HA 14-1 is a qualified antagonist against the anti-apoptotic Bcl-2 protein. The HA 14-1 molecule is an inhibitor that can sensitize cancer cells to cancer treatments, thereby lowering the effective dosage of anticancer agent and lowering the side effects. New analogs of HA 14-1 have demonstrated improved binding interaction with anti-apoptotic Bcl-2 proteins. One of these analogs, sHA 14-1, has greater stability compared to HA 14-1 but displays similar effectiveness on cancer cells. sHA 14-1 is insensitive to the drug resistance induced by anti-apoptotic Bcl-2 proteins in cancer cells. sHA 14-1 also synergizes the anti-cancer activities of both intrinsic and extrinsic apoptotic stimuli, increasing the potential of sHA 14-1 in cancer therapy.

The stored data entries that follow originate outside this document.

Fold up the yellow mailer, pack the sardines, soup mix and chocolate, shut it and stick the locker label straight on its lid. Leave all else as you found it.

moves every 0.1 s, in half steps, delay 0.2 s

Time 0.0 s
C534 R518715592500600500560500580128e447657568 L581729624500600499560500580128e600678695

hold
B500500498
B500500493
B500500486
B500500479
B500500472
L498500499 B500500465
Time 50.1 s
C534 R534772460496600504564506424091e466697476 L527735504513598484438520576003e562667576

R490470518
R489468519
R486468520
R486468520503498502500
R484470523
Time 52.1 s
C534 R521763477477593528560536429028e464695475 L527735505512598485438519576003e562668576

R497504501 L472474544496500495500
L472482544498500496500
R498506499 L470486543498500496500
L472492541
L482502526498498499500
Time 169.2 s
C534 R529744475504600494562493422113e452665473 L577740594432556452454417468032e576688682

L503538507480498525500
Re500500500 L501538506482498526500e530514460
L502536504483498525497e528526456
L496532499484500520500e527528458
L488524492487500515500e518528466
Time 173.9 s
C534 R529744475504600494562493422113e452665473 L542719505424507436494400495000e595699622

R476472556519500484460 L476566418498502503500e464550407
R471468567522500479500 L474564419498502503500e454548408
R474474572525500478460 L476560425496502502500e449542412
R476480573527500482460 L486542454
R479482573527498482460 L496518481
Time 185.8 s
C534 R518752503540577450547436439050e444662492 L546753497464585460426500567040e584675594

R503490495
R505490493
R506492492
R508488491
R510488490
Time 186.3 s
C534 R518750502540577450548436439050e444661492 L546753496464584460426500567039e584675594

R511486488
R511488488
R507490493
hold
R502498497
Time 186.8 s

  • Candidate for the treatment of drug-resistant cancers either as a monotherapy or in combination with current cancer treatments
  • sHA 14-1 analog can sensitize cancers to cancer treatment as an antagonist to Bcl-2
  • Reduces side effects by lowering the effective dosage of anticancer agent

Phase of Development HA14-1 analogues have been synthesized and tested for stability. In vitro binding assays have identified optimum structures and in vivo studies have been completed.